Two: The limitations in AI image generation mechanism
Many of the AI image generation models utilize a “diffusion model” to create images.
In the diffusion model, the AI model is trained with a dataset of images labeled with texts.
As the training process begins, the images are gradually cluttered with random pixels. Through this process, the AI model learns to recognize what the underlying image contains in spite of the layer of pixels that obscures the image.
Next, the model is trained to “subtract” the added noises so that it can return clear images on its own.
Once sufficient training is done, the AI model will have become capable of generating its own images out of pure noise that contains no information.
In other words, AI models are only able to produce predictive results based solely on the 2D images with which it has been trained.
This boils down to the model using probabilities to guess where the fingers could be located on a flat image, without actually understanding the whole structure of a three-dimensional “hand.”
For the same reason, many AI models also have a difficult time producing the right amount of teeth or formulating letters and words into images.
Many publicly available AI image models are also character-blind.

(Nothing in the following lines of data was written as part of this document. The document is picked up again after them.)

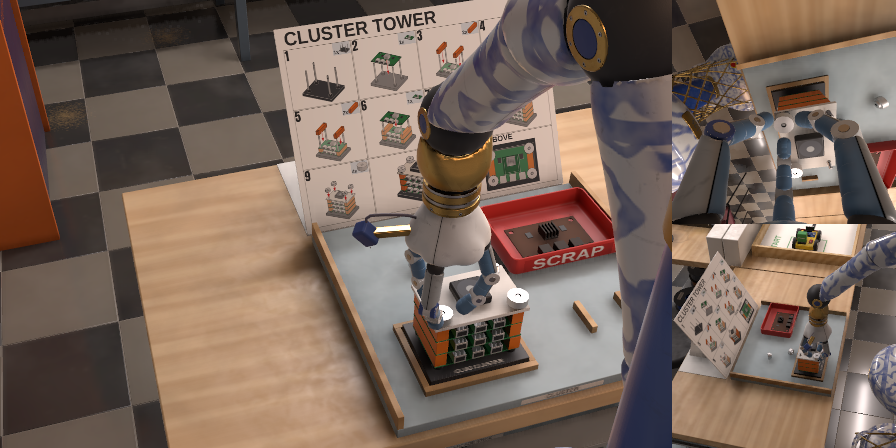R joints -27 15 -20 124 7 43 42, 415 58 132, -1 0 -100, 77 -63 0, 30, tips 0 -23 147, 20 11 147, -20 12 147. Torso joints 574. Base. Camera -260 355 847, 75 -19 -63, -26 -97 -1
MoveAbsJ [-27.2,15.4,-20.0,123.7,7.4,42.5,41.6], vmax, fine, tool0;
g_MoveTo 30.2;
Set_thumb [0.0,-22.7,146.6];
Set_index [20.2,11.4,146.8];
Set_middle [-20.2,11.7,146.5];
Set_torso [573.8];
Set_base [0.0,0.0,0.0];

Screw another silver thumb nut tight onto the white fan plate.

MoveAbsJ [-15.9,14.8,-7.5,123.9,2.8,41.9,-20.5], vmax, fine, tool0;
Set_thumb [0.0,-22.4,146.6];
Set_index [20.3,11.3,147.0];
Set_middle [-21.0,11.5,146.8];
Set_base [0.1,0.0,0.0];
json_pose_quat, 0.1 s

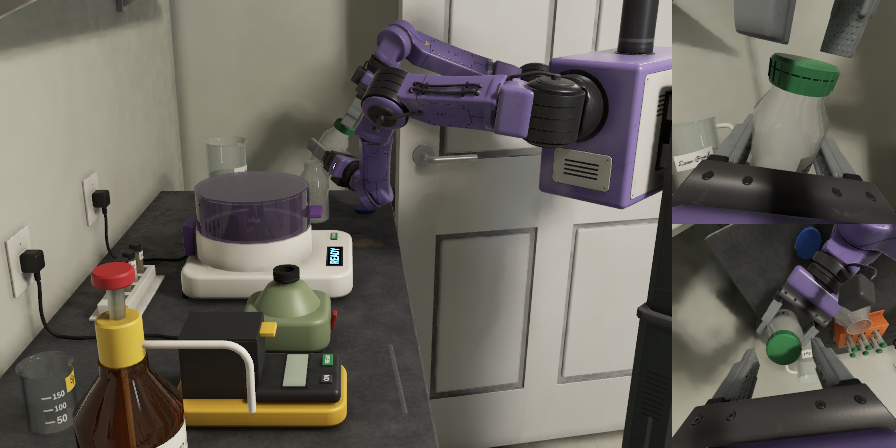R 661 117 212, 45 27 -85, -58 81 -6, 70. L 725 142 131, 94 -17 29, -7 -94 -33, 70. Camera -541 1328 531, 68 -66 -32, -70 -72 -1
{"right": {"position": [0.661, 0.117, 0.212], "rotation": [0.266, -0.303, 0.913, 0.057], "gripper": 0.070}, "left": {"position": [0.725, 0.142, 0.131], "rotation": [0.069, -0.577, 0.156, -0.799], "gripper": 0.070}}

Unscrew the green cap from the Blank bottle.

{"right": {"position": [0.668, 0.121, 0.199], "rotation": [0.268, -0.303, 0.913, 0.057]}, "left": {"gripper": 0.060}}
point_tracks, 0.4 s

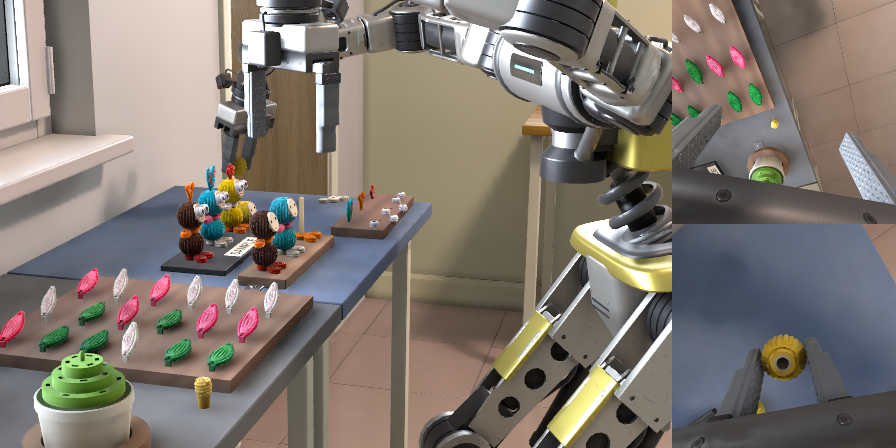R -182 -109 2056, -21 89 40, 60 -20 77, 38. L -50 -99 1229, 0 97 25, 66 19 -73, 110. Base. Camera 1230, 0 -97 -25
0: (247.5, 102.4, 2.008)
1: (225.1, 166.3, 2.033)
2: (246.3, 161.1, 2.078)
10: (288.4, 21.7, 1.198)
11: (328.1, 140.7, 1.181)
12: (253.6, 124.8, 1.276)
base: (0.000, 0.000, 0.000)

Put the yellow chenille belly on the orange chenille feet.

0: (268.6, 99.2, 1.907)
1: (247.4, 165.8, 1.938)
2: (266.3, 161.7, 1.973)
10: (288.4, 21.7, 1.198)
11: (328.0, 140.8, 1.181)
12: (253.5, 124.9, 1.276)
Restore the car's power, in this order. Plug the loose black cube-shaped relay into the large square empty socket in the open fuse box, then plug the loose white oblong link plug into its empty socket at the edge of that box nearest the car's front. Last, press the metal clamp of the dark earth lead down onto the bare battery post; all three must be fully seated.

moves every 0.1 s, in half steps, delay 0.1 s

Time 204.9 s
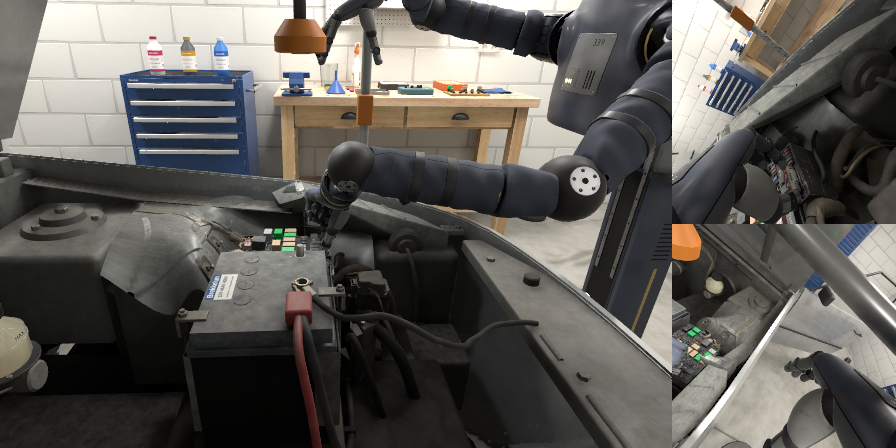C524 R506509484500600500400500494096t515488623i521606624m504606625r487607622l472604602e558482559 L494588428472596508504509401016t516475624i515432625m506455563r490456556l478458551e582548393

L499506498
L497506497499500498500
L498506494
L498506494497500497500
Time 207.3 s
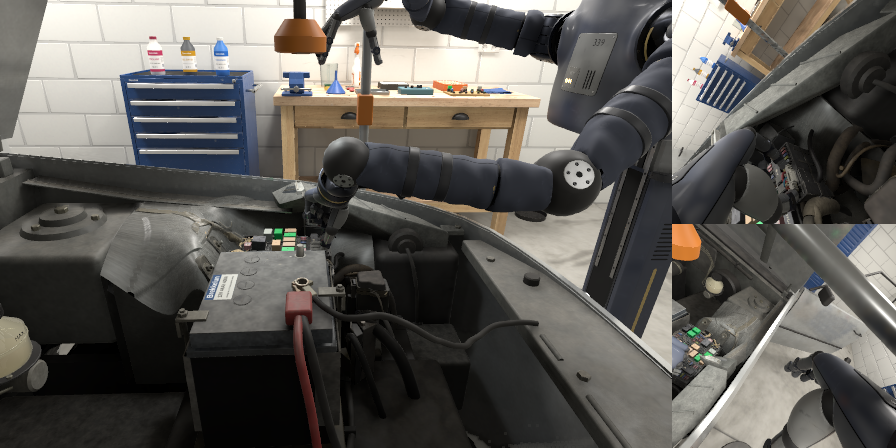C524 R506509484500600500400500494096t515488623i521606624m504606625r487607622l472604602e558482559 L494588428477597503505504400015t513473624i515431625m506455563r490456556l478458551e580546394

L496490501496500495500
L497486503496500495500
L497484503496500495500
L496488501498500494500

They merely attempt to combine lines and curves into something that look like letters, not understanding what they are supposed to mean when put together.
For instance, below is the image to the prompt: “magazine cover that says ‘BEWARE: DOG’ with a photograph of a cool golden retriever with sunglasses at a pool party.”

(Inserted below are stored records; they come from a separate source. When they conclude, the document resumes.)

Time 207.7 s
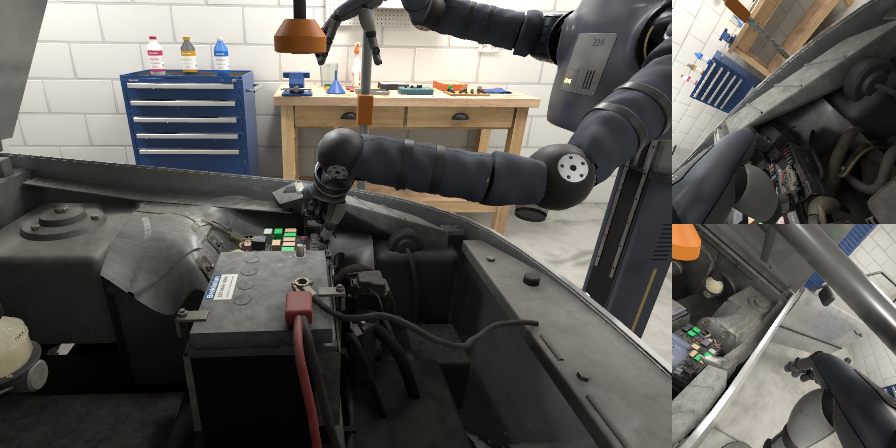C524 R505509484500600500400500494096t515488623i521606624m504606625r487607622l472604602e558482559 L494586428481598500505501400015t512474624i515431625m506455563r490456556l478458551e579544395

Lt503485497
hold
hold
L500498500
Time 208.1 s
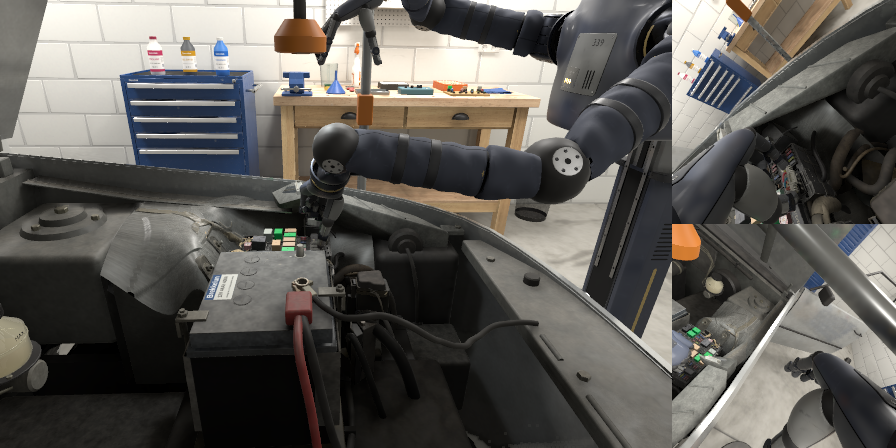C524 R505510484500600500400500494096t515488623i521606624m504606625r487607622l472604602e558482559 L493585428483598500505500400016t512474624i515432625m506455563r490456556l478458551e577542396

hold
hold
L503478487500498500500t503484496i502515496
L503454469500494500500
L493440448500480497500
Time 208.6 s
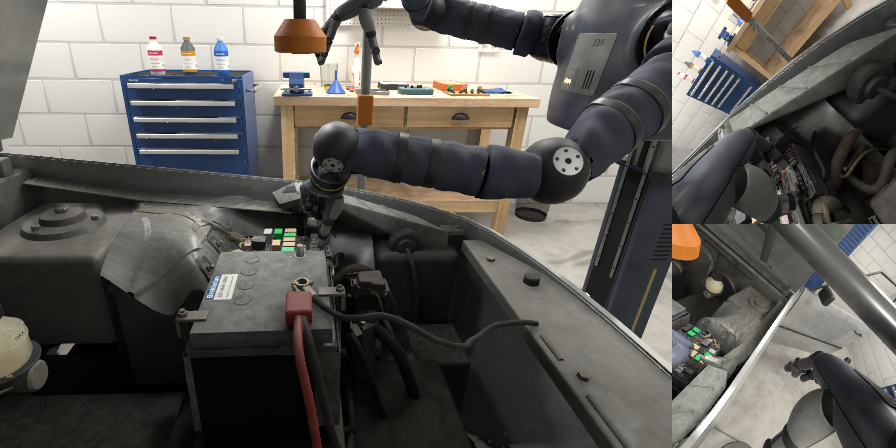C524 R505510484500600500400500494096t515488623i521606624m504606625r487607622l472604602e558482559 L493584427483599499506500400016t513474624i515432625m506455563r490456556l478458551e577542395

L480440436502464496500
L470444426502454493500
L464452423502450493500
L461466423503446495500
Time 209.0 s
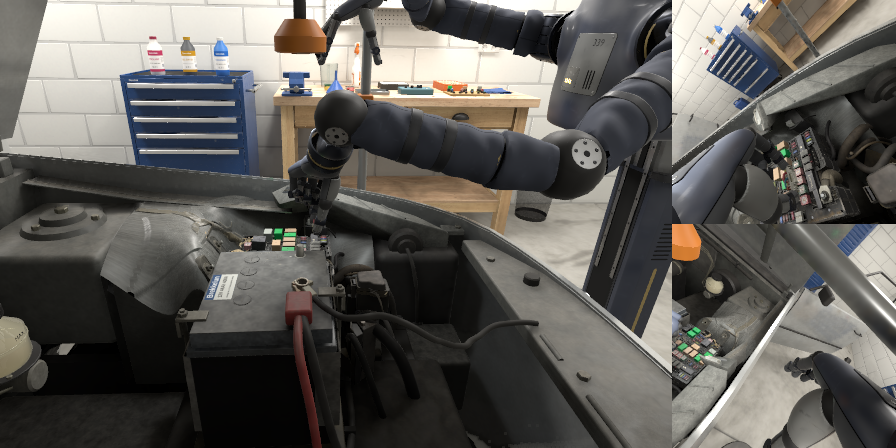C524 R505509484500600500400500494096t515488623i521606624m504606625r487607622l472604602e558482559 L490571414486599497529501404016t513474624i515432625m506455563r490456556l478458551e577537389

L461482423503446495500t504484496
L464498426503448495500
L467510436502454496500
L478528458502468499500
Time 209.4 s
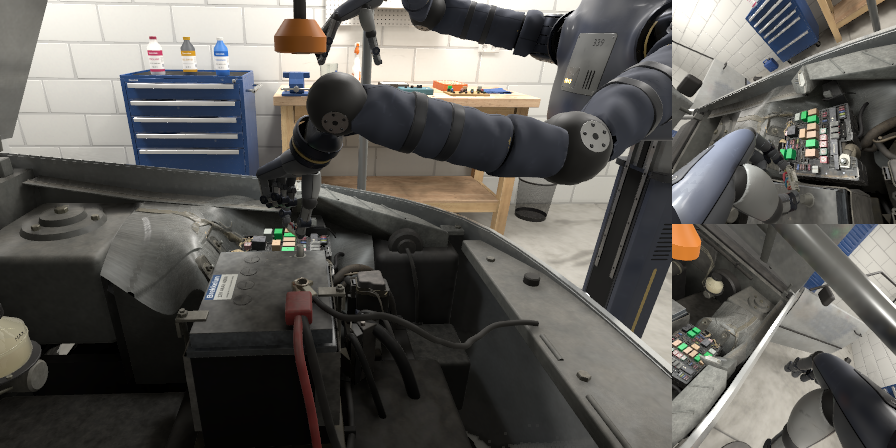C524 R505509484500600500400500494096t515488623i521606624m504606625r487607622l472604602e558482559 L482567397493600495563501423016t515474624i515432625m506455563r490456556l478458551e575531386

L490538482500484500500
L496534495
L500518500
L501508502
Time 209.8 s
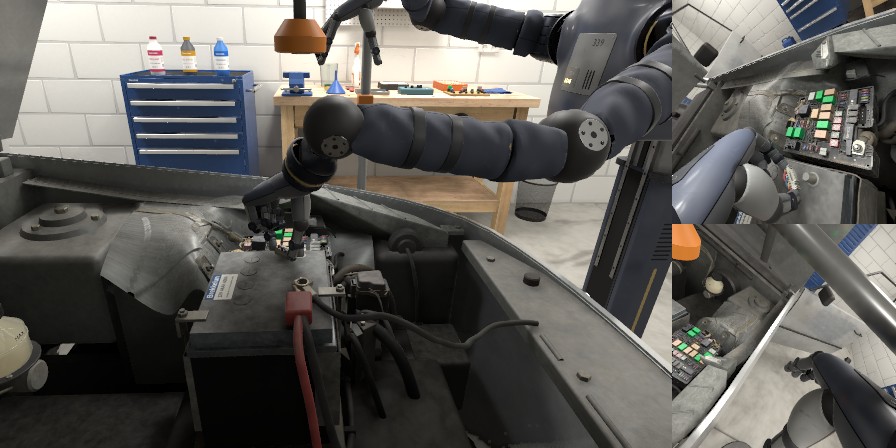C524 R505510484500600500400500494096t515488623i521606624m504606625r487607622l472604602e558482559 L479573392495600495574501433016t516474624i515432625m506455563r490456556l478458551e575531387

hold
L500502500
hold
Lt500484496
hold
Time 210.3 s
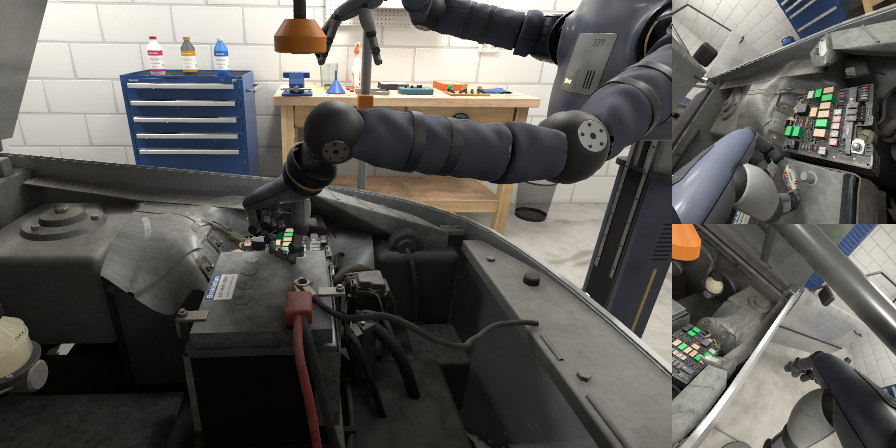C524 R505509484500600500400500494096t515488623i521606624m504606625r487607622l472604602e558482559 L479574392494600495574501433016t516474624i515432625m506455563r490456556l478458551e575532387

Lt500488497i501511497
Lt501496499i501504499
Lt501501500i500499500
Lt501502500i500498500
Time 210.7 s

Three: Insufficient data on hand images
The above examples contain results commonly expected in the more publicly released AI image generation models.
However, as Google researchers and other experts see it, there exists a more concrete resolution to this phenomenon.

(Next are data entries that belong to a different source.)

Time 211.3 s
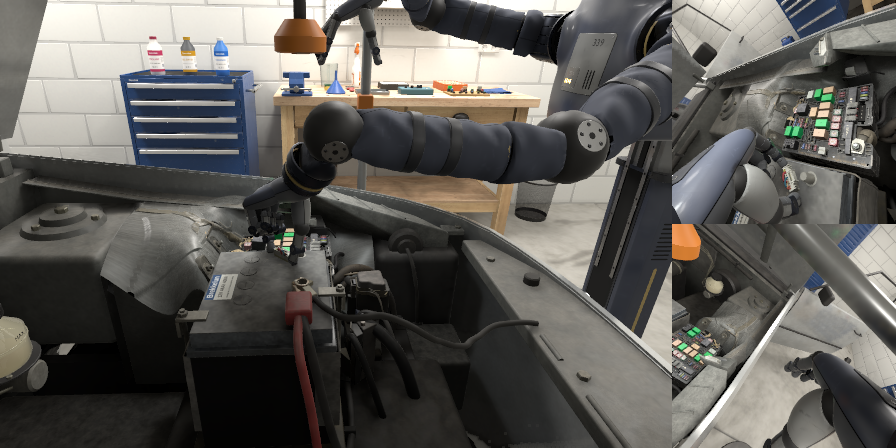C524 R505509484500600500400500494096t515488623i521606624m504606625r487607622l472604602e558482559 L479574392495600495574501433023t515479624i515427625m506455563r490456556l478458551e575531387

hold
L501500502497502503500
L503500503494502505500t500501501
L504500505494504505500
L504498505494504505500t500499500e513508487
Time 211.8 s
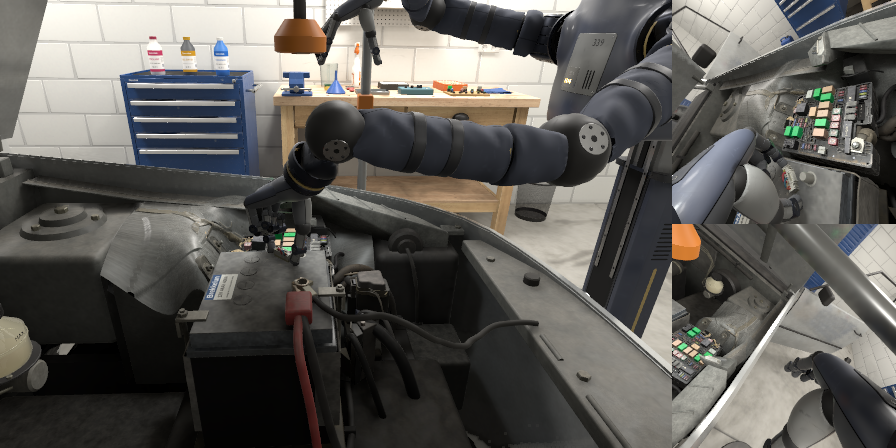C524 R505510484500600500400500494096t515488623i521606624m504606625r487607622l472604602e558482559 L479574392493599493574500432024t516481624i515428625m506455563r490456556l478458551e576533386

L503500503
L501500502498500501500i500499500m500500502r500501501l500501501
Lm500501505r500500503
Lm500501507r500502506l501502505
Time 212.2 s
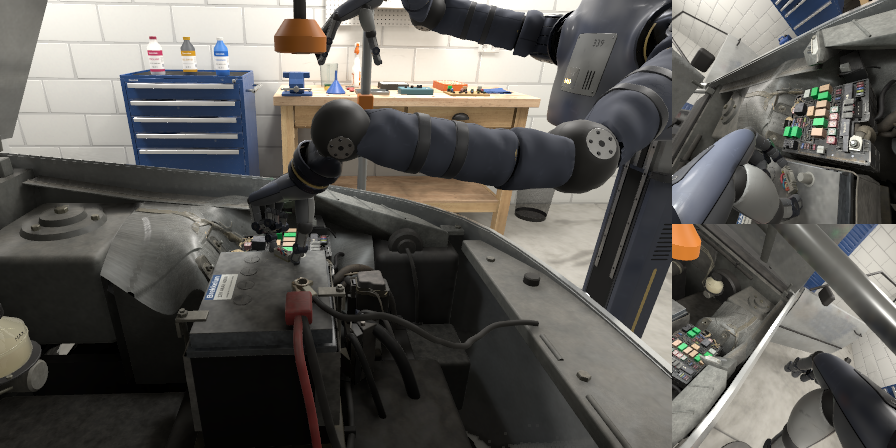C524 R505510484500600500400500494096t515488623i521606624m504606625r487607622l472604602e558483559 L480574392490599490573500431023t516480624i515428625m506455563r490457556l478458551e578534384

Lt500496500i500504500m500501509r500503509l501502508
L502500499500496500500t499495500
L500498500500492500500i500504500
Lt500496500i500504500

Google’s Parti was able to partially address a similar issue by simply incorporating a larger number of parameters — up to a whopping 20 billion.
Parti, one of the current state-of-the-art image generation engines, demonstrates an advanced capability to render symbols and texts.
It can be observed that the number of parameters greatly affects the overall quality of the results, including the text.
Under a similar mechanism, incorporating a more comprehensive dataset containing high-quality hand images could improve engine performance.
A Stability AI spokesperson pointed out that human hands tend to be less represented in images compared to human faces, wherein the former is often unclear or shown in smaller sizes.
Associate professor of AI at the University of Florida, Amelia Winger-Bearskin, also says that if every single image of human hands contained a full, perfect shot of hands, then the AI-reproduced versions of hands would also look perfect.
Conclusion
We have looked into the three reasons that contribute to the inability of AI models to emulate convincing human hands.
Each reason is attributed to the challenge presented by 1) the subject, 2) the machine, and 3) the data. There are still active research going on to address the latter two challenges.
Some may argue that because generative AIs are largely based on an algorithm that is still seemingly random to us, luck is an important factor. True enough, the currently available SOTA models can render decent-looking hands when accompanied with multiple attempts of fine-tuning the prompts.
However, being able to generate a typical hand would just be the beginning among many necessary milestones underway in order for a text-to-image model to live up to its name.
Ideally, image-generating models should be able to return results that users intended to bring — from commands like “slender, delicate hands” to “hand with six fingers including an additional thumb.” This milestone presupposes a model trained to have a decent “understanding” on hands, which in turn presupposes a strong foundation backed by an aptly sized initial dataset.
The generative AI in the field of images is expected to be a powerful tool as soon as these points are better addressed.
As a part of this ongoing narrative, Flitto DataLab will continue to keep the conversation going.